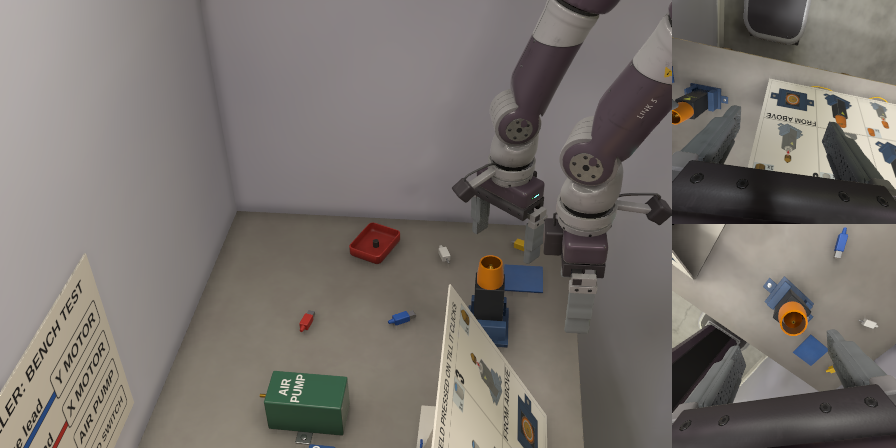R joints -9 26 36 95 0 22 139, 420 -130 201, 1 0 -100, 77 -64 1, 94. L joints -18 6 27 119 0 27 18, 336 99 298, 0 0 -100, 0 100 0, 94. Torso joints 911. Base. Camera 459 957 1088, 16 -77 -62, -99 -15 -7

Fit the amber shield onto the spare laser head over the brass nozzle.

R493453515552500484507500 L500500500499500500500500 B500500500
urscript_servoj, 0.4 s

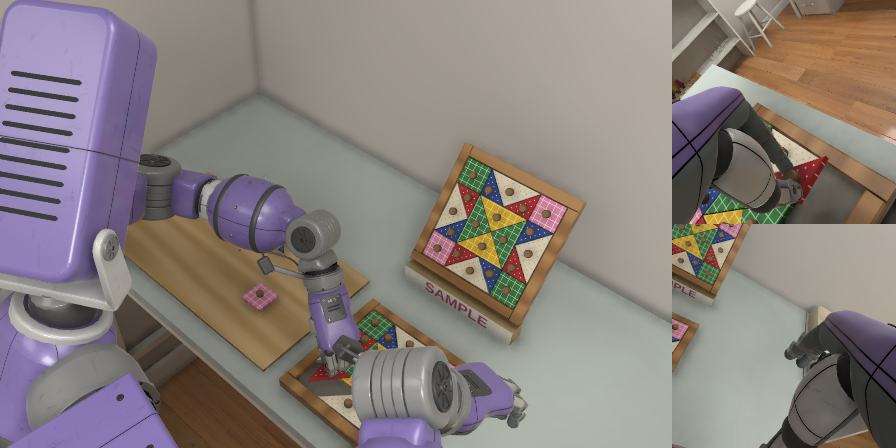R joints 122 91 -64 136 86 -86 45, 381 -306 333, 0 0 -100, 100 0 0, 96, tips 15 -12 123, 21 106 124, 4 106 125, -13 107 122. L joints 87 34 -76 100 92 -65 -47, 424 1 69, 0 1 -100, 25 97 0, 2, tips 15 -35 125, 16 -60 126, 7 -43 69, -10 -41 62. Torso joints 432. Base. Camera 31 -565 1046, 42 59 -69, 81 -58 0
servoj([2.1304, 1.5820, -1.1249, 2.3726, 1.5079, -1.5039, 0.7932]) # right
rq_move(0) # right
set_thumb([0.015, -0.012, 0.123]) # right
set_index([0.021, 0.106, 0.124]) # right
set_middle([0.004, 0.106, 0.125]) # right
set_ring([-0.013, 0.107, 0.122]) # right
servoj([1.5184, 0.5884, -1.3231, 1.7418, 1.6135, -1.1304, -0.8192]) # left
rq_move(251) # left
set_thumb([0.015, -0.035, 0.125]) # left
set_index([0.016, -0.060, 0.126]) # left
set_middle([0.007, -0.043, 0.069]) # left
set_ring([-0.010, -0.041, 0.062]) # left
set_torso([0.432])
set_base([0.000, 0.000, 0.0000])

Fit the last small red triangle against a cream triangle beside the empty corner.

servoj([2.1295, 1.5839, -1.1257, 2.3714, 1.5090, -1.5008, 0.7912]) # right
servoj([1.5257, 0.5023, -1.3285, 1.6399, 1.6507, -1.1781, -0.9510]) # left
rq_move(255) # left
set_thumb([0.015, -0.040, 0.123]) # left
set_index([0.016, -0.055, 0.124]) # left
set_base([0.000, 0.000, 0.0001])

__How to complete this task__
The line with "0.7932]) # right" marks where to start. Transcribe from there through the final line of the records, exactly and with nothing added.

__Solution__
servoj([2.1304, 1.5820, -1.1249, 2.3726, 1.5079, -1.5039, 0.7932]) # right
rq_move(0) # right
set_thumb([0.015, -0.012, 0.123]) # right
set_index([0.021, 0.106, 0.124]) # right
set_middle([0.004, 0.106, 0.125]) # right
set_ring([-0.013, 0.107, 0.122]) # right
servoj([1.5184, 0.5884, -1.3231, 1.7418, 1.6135, -1.1304, -0.8192]) # left
rq_move(251) # left
set_thumb([0.015, -0.035, 0.125]) # left
set_index([0.016, -0.060, 0.126]) # left
set_middle([0.007, -0.043, 0.069]) # left
set_ring([-0.010, -0.041, 0.062]) # left
set_torso([0.432])
set_base([0.000, 0.000, 0.0000])

Fit the last small red triangle against a cream triangle beside the empty corner.

servoj([2.1295, 1.5839, -1.1257, 2.3714, 1.5090, -1.5008, 0.7912]) # right
servoj([1.5257, 0.5023, -1.3285, 1.6399, 1.6507, -1.1781, -0.9510]) # left
rq_move(255) # left
set_thumb([0.015, -0.040, 0.123]) # left
set_index([0.016, -0.055, 0.124]) # left
set_base([0.000, 0.000, 0.0001])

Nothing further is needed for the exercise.